The terns flew over and around us their attention concentrated on the schools of fish in the water.

We saw a number of little terns carrying fish to the rookery, as we watched as one tern dropped down onto the sand and saw a chick nearby. The chick is so well camouflaged it can barley be seen amongst the detritus on the sand.

Elsewhere Little Terns were descending to sit on eggs and by so doing cool the eggs with their wet feathers.

We waited for the tern to leave the eggs and approaching the rookery from the western side observed two eggs in a scrap in the sand.

Elsewhere on the spit other little terns were also sitting on eggs.

The nest were on the western side of the spit, with just a little protection from the wind and breaking waves.

The spit at Cowley is protected from motor traffic by the Liverpool Creek estuary.                                          
Once Little Terns and turtles nested on the northern side of Liverpool Creek but four wheeler traffic, mostly Quad bikes has rendered the beach lifeless and prone to erosion.

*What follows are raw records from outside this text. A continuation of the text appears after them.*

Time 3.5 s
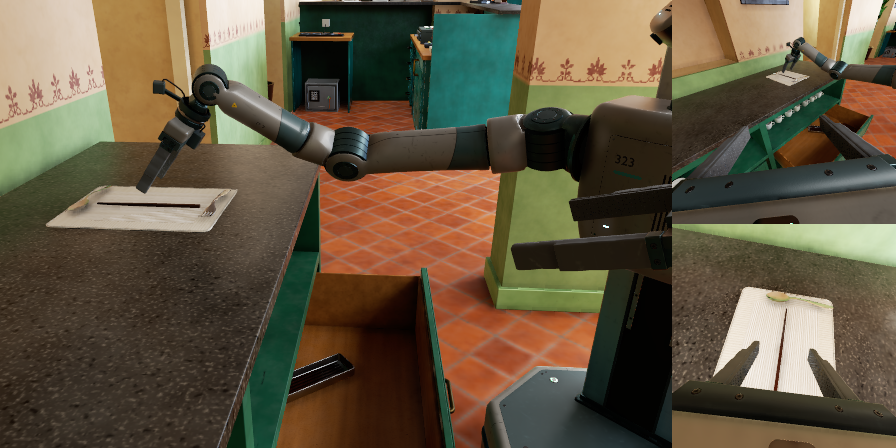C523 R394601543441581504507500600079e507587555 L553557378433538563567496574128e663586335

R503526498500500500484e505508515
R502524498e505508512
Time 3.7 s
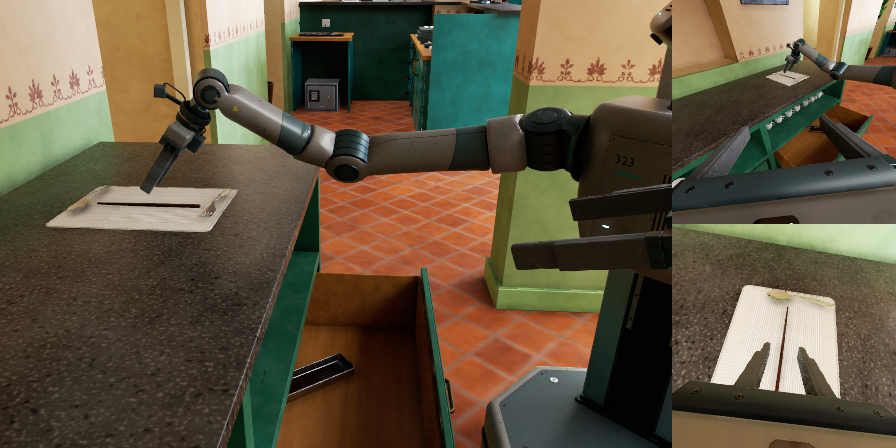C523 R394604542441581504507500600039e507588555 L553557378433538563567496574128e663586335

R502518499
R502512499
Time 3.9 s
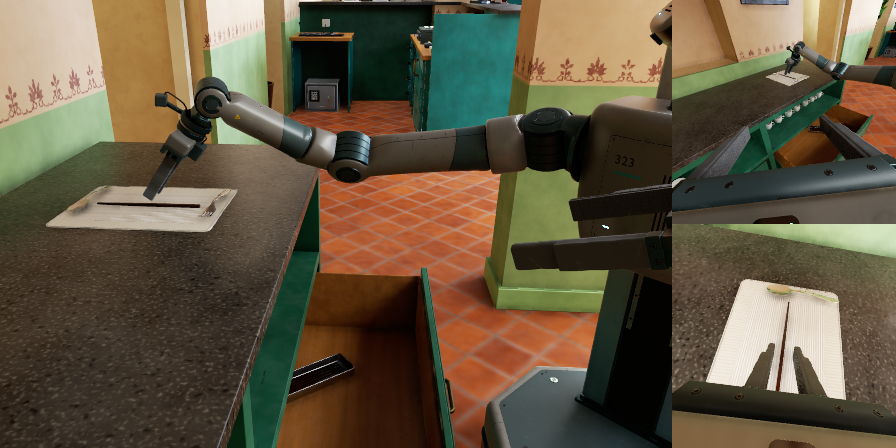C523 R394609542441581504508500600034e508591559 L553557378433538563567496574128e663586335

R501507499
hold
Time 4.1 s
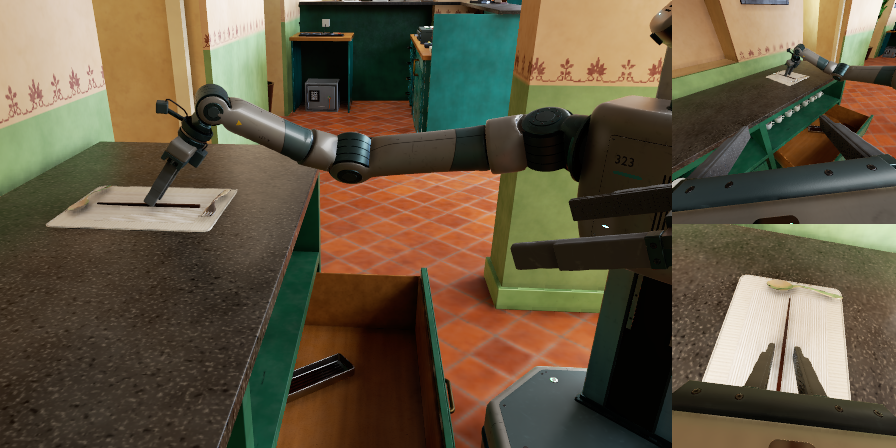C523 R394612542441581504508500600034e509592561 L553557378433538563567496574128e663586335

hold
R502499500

Russell and I left the spit and walked south along the foreshore.

The beach and dunes in this area were severely affected by cyclone Yasi, however, now the area is making a strong recovery with healthy communities of dune vegetation growing down to the high water mark and no sign of erosion.
As we walked along the beach we disturbed two colonies of Greater Sand Plovers, about 60 birds in one and 30 in the other.

A stalk-eyed ghost crab was scurrying along the sand and didn't seem to mind when I came close with the camera. Unusual to see these crabs in the middle of the day.

We returned to the spit and the sound of the Little Terns feeding.

I looked back on the beauty and peace of this special place and hoped that the Little Terns will stay safe during the school holidays.

On the return trip up Liverpool Creek I took a series of photos of the mangroves and although damage from cyclone Yasi can still be observed, I could find no evidence of dieback and there was a healthy recruitment of the forest in areas that had received the full force of the storm.

 A juvenile white bellied sea-eagle flew directly overhead.

As we motored back an Eastern Great Egret flew out from the mangroves lifting his giant wings effortlessly.

It was low tide when we returned but Russell managed the boat back on the trailer without any problems. A great little boat, light but stable and comfortable.

With Christmas school holidays started a lot of children will be going down to the beach and there is some hysteria about crocodiles. Unfortunately it is stupid, carless people that the Government should be clamping down on. This week a couple of young men were fishing at Coquette Point, when they left I collected two bucks of rubbish including a broken rod and fishing line. They also left behind and strewn on the beach a bucket of bait. I looked at the bait feeling sad at the waste and you know the feeling when you think something is watching you………….

Crocodile Midget had also smelt the bait and was waiting for the tide to come in or perhaps for me to leave. It is stupidity like gutting fish or leaving bait that attracts crocodiles to beaches.

Over the last few years retiree-migrants from the city have settled at Mission Beach, having left the city they were looking for a sea-change but now they hanker for a faster way of life and are trying to impose changes on the natural landscape of Mission Beach.
The jetty at Clump Point was replaced with funding from the Yasi disaster fund but now there is lobbying to erect an ugly breakwater out from the jetty. Any such breakwater will have profound effects on the Bay and in the event of another cyclone is likely to break up and destroy the new jetty. Please click onto the Cassowary Coast Alliance web site on the right and sign the petition against the rock wall breakwater at Clump Point.   CCA Petition against the rock wall breakwater at Clump Point. Mission Beach is naturally beautiful, please leave it that way.

The Christmas beetle and I wish you a very happy and peaceful holiday. Yvonne.